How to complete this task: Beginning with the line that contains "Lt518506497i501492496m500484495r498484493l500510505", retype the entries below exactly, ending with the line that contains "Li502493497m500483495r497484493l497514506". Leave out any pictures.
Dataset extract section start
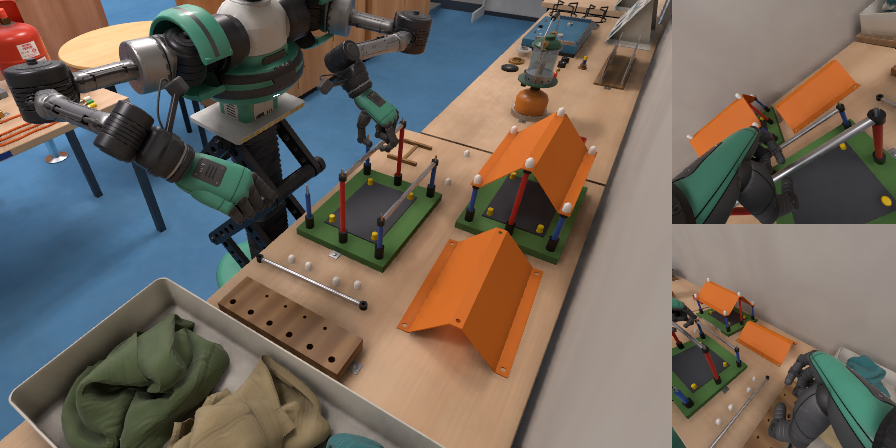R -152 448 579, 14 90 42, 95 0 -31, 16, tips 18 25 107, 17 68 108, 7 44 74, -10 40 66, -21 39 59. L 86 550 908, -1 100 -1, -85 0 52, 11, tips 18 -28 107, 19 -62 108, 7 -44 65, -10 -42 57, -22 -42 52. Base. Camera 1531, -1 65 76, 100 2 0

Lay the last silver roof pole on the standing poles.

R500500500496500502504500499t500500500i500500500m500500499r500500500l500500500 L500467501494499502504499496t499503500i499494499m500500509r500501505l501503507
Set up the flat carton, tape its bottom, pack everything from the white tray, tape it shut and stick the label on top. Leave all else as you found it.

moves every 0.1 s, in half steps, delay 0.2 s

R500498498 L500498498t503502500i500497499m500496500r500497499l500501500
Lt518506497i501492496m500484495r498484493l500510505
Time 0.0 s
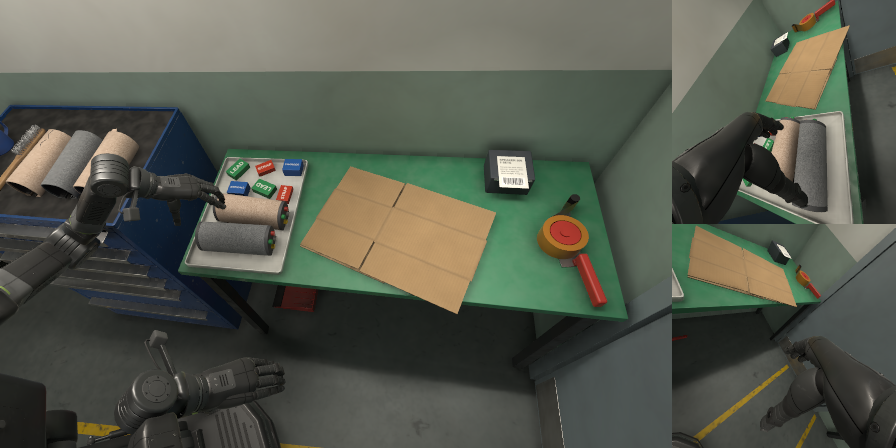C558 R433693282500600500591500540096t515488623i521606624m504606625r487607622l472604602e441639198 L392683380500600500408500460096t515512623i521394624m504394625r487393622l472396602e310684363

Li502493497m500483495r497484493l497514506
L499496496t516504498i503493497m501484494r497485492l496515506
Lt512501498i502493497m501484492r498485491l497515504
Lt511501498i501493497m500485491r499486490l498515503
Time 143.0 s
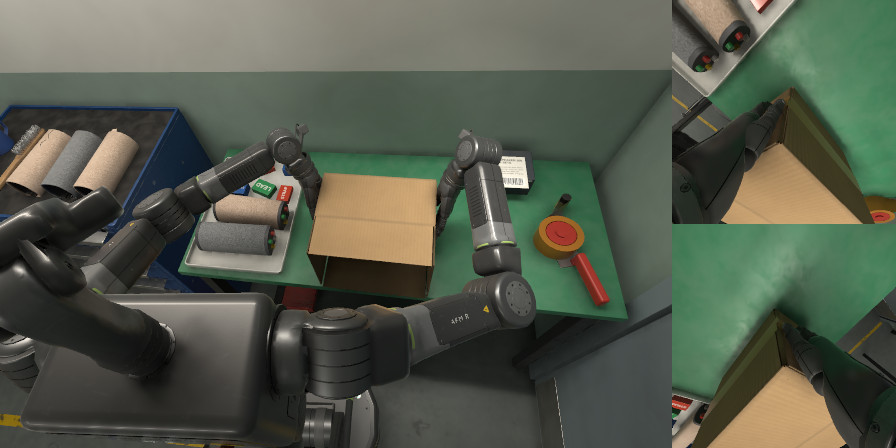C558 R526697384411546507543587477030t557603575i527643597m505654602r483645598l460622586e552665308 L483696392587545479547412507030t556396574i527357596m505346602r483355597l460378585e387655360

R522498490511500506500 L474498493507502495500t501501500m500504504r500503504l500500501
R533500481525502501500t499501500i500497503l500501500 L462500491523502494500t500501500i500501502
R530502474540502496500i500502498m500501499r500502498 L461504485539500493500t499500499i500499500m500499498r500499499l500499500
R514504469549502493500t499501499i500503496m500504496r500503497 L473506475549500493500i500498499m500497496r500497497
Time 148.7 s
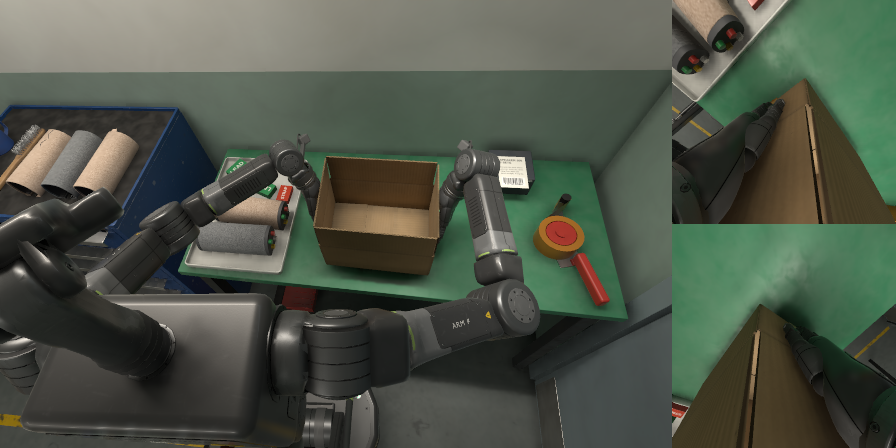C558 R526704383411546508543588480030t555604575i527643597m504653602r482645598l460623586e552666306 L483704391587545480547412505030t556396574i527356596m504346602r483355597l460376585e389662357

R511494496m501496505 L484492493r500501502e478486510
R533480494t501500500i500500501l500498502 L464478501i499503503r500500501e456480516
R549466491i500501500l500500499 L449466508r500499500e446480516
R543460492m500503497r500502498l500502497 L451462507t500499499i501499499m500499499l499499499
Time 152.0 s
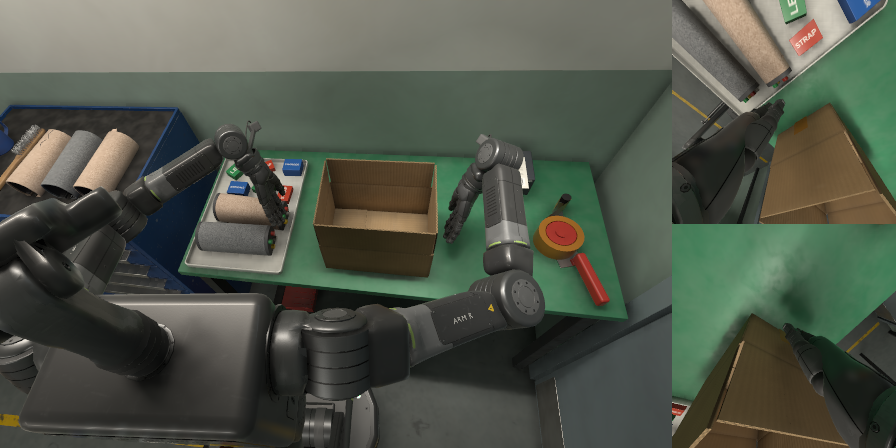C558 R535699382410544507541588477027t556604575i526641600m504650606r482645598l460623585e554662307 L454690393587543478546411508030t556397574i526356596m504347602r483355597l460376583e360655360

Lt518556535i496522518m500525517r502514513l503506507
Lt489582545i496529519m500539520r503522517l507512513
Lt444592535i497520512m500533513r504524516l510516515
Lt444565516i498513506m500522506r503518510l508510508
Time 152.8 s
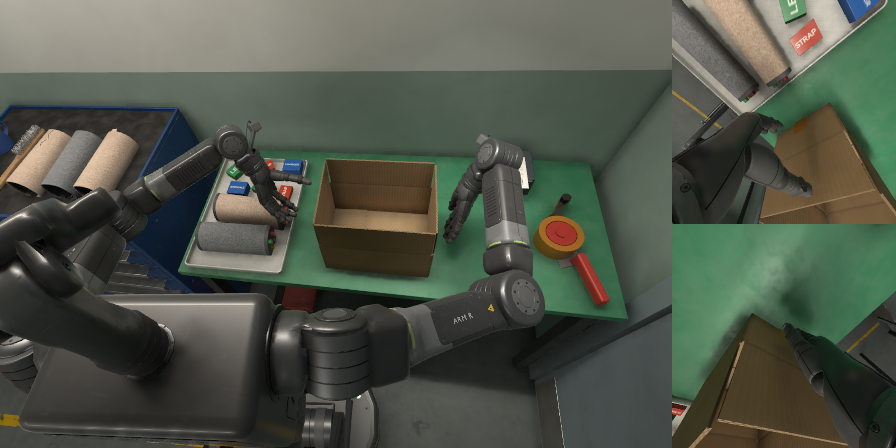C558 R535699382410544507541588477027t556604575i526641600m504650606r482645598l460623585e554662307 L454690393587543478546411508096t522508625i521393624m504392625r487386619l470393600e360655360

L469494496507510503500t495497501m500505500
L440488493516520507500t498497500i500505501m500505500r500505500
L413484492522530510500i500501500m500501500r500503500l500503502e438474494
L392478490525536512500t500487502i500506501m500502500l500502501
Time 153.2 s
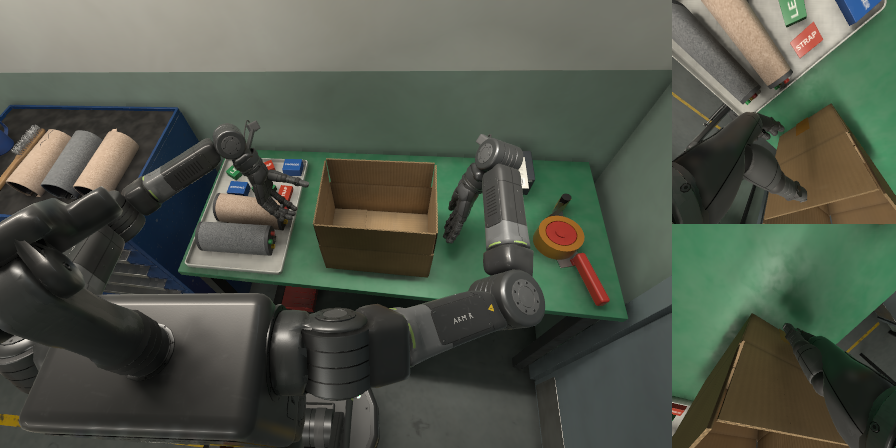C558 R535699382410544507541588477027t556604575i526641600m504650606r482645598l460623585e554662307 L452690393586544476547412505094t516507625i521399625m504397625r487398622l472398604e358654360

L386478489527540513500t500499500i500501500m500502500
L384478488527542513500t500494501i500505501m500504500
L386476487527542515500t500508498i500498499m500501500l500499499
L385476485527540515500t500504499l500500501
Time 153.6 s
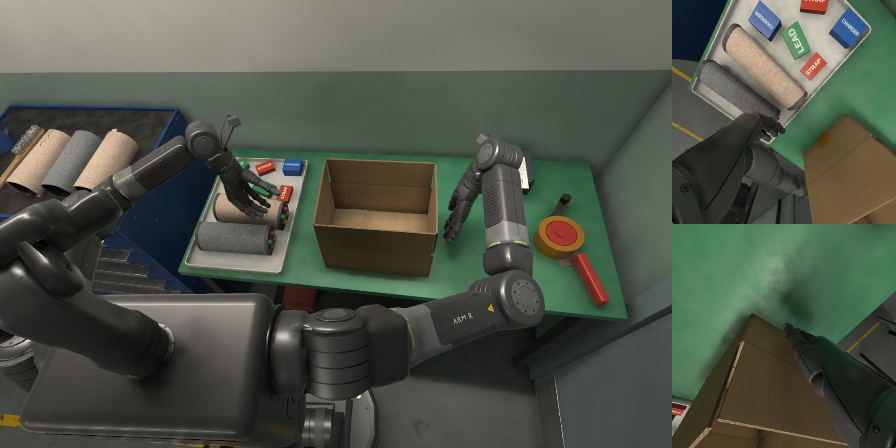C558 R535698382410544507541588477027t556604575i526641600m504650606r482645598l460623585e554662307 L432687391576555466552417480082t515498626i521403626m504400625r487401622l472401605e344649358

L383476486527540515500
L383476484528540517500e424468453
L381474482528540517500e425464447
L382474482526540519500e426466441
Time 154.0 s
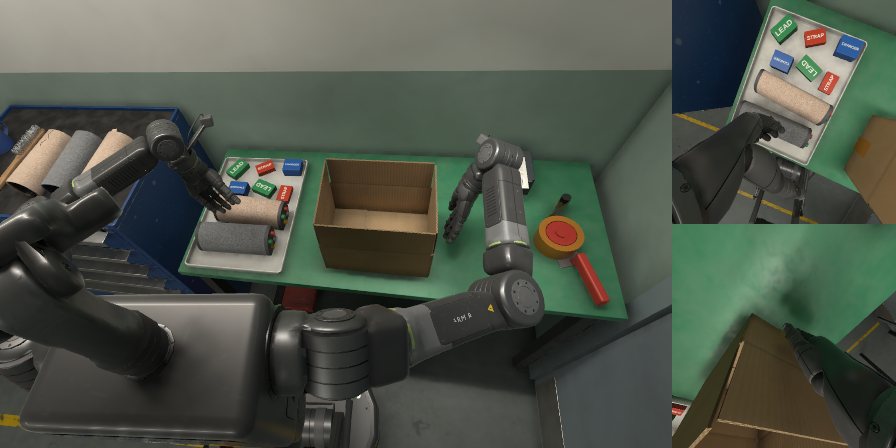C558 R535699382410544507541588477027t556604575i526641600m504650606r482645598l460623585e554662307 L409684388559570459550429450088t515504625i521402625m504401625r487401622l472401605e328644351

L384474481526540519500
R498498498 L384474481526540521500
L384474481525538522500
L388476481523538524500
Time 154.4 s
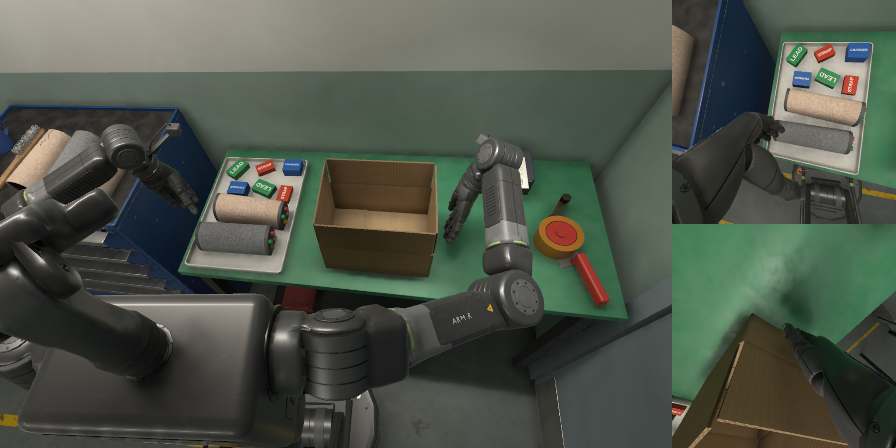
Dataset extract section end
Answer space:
Lt518506497i501492496m500484495r498484493l500510505
Time 0.0 s
C558 R433693282500600500591500540096t515488623i521606624m504606625r487607622l472604602e441639198 L392683380500600500408500460096t515512623i521394624m504394625r487393622l472396602e310684363

Li502493497m500483495r497484493l497514506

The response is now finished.